Walkthrough: Web App Experience

Speech Experience Flow without LWWD (Web, Extension)

Designing Haptic Feedback

For the error state, I designed a custom haptic experience using Captain AHAP, to fully synchronize it with the error sound and motion to create a more noticeable and cohesive feedback experience. For other interaction states, the default platform haptics were used as they perfectly matched the sound and motion.

Sharpness
The haptic primitives were kept on the sharper end of the scale to create a crisp and distinct tactile response.

Timing
A 50 ms delay was kept between each of the three haptic primitives to maintain separation and clarity.

Intensity
To match the alerting nature of the error sound and for better perception of intensity differences, the primitives were designed with a gradual increase in intensity, progressing from 0.5 to 0.75 to 1.0.

STEP 6

User Research

We conducted user research with trusted testers to evaluate the effectiveness of the new speech experience across visual, auditory, and haptic parameters, and to gather feedback to inform future fixes and improvements.

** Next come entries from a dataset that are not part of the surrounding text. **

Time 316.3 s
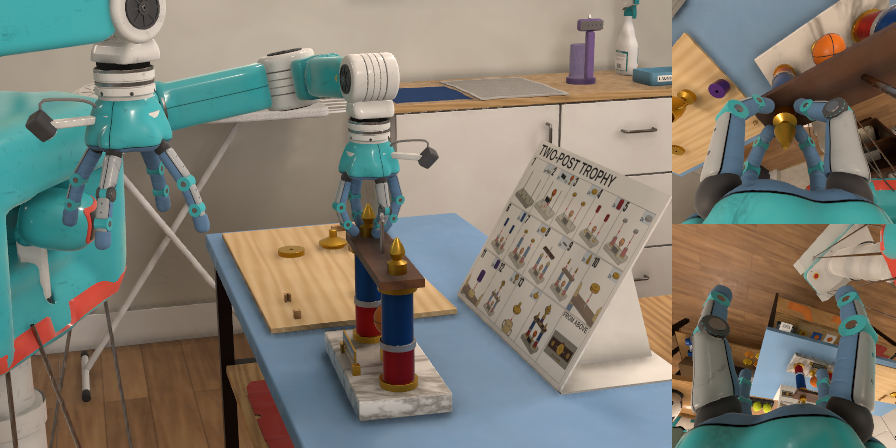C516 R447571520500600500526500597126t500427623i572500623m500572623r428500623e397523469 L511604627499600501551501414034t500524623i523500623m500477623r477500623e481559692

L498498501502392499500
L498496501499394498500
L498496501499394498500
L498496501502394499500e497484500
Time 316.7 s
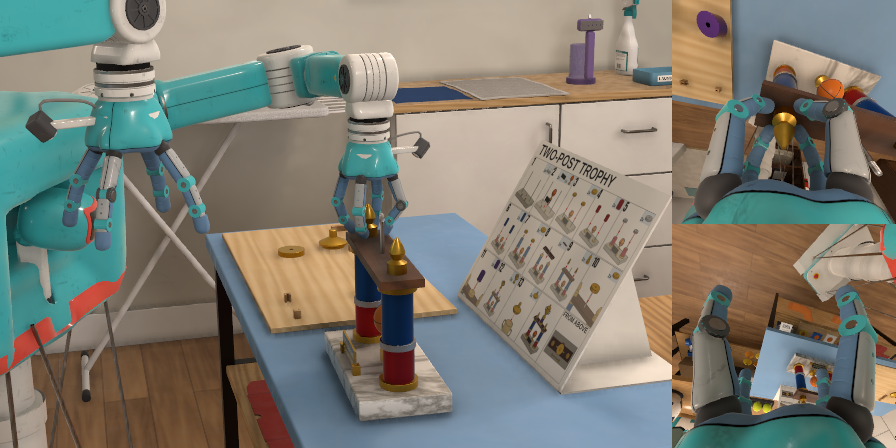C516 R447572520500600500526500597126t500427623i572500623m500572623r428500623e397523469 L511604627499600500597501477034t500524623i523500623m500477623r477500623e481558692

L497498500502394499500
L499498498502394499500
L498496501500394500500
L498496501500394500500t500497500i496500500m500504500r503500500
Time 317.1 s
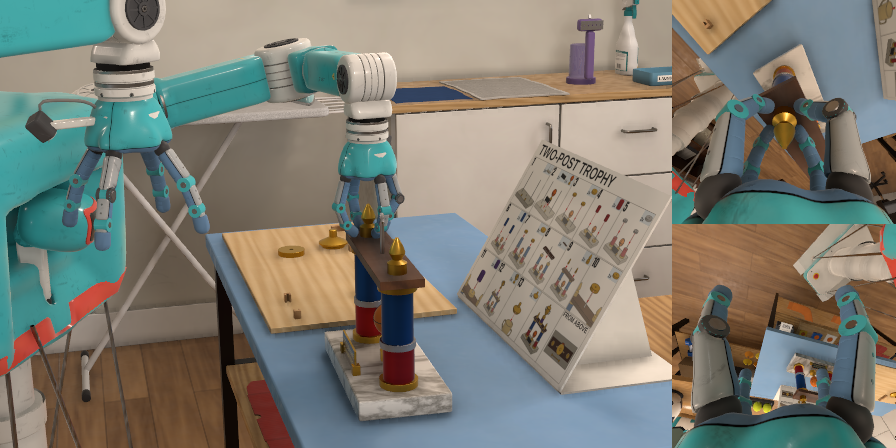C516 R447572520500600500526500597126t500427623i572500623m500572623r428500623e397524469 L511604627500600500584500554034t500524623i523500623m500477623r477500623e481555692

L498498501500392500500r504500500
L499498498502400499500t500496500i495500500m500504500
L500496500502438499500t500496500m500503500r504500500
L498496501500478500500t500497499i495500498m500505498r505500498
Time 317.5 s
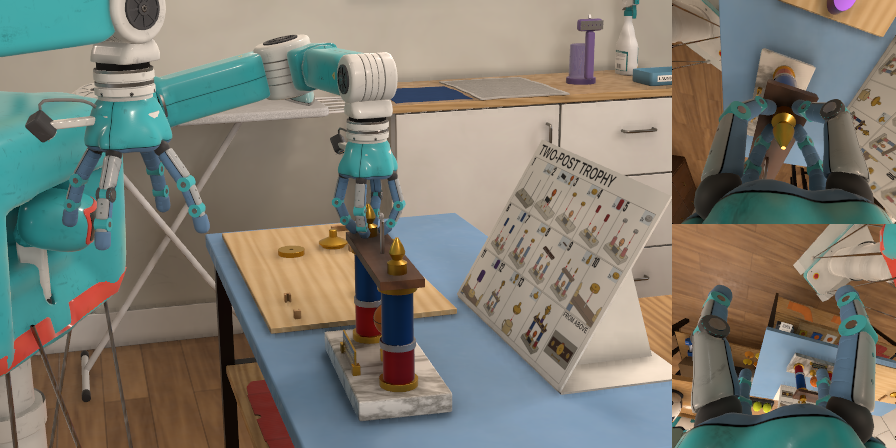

Participants were asked to complete 5 tasks using a Wizard of Oz setup. They physically controlled all tapping interactions, while I remotely simulated system responses to their voice commands using my keyboard.

#1 Wake Suki up

Through this task, I wanted to see whether users attempt to wake Suki by tapping or using voice, whether they notice or feel curious about the command tips, and how they interact with them (by speaking the suggested commands, tapping them, or ignoring them altogether). I also wanted to understand the impact of contextual tips on improving the discoverability and use of voice interactions.

#2 Ask Suki to ’Make Assessment into bullets’ & ‘Delete History section’

This task explored how users feel about Suki listening to them and accurately transcribing their words. It examined whether users felt excited, amused, happy, or reassured, and assessed the effectiveness and perceived value of showing live transcriptions while a user is speaking a command.

#3 Ask Suki to ’Translate note to Spanish’

#4 Ask Suki to ’Make History into bullets’

With these two tasks, the focus was understanding users’ immediate reactions when something goes wrong, such as Suki transcribing speech incorrectly. This looked at whether users felt anxious, what actions they took to fix it or to stop Suki. I also wanted to guage whether stopping Suki by pressing the badge or saying “Suki, stop” felt more intuitive to them.

#5 Ask Suki to ’Get me some coffee’

This task examined how users respond to error states when Suki does not understand a command or fails to perform an action. I wanted to understand whether users felt confused, frustrated, or informed, and whether they chose to repeat the command, adjust their input, or abandon the interaction.

Insights & Feedback

After completing the tasks, we asked participants a series of follow-up questions about their experience with the new speech interaction. These questions focused on their overall impressions, whether they felt confused at any point, how clearly they understood Suki throughout the experience, their thoughts on live transcriptions, and whether completing the tasks helped them learn or discover new commands.

The insights below summarize what we observed as participants performed the tasks, what they said during the tasks, and how they responded to the follow-up questions.

Impact

Over the course of a month after the new speech experience was released, we tracked voice command usage and interactions on mobile across the following metrics:

Growth in the number of users using voice commands.

The number of users using voice commands rose from 22 percent before the launch to 68 percent a month after the launch.

(A user is considered to be using commands if they say a command at least once)

Reduction in drop-off rate during voice interactions.

The drop-off rate reduced slightly to under 15 percent which was previously at 18 percent.

Command tips account for >30% of all voice commands used.

Around 65% of the commands used were the suggested command tips, indicating that contextual tips are positively influencing voice interaction and discoverability, and helping users learn relevant commands. At the same time, only a small portion of users went beyond the suggested tips to try other commands.